Connecticut officials will retroactively increase the state’s earned income tax credit for 2020 from 23 percent of the federal credit to 41.5 percent, a change that could translate into hundreds or even more than a thousand dollars in new credits for low to moderate income households.
Gov. Ned Lamont on Wednesday announced he has tasked the state’s tax services department to enact the change, which is expected to benefit 198,708 households who earned up to $ 56,844 in 2020 and filed for the EITC of this year.
The scale of improvement given to each household is tested for needs and depends on the size of its federal credit, which the Internal Revenue Service calculates based on taxpayer income, marital status, and number. of eligible children.
A single parent of two children at the federal poverty line who received a state credit of $ 1,246 in the spring, for example, would now receive an additional $ 1,002 for a total state credit of $ 2,248.

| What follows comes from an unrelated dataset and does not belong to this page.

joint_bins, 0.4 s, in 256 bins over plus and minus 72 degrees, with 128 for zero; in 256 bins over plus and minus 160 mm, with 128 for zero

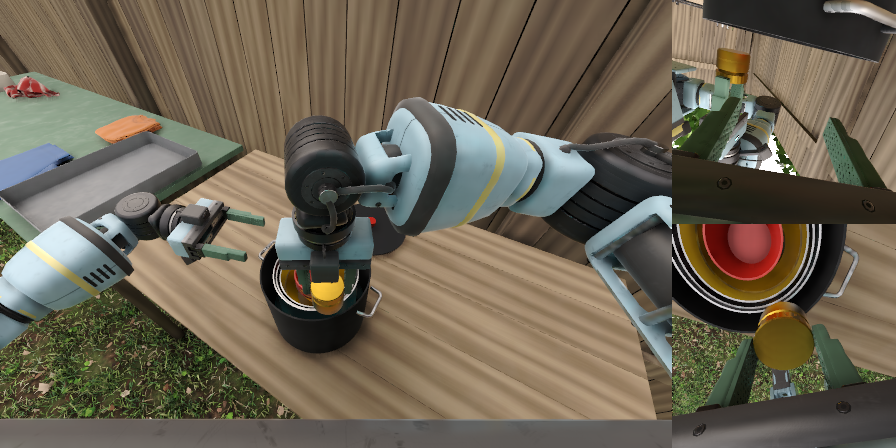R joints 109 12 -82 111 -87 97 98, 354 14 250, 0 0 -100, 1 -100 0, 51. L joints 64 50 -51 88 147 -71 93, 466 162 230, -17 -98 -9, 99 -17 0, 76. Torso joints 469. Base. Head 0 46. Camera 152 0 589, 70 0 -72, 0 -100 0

The state will use federal pandemic relief money to make up for the $ 75 million in revenue it will lack, officials said.
In a statement, Lamont said the retroactive improvement is needed to help low to moderate income individuals and families who have been disproportionately affected by COVID-19 and its resulting economic fallout.
“Improved Connecticut 2020 Earned Income Tax Credit offers direct relief to workers doing their best to support their families while facing pandemic costs, masks and testing child care and Internet access, ”Lamont said. “The recent bipartisan budget increased this credit in the future, as numerous studies show it to be one of the best anti-poverty tools we have. The EITC encourages work, strengthens economic stability and uplifts future generations. Ultimately, these tax credits improve entire communities because those dollars are reinvested in our local economy.
The Department of Revenue Services plans to issue checks for additional credit to eligible households before the end of February.
The state labor income tax credit has hovered between 23% and 30% since its inception in 2011. The rate was recently increased to 30.5% as part of the 2022 biennial state budget. -2023 signed by Lamont in June.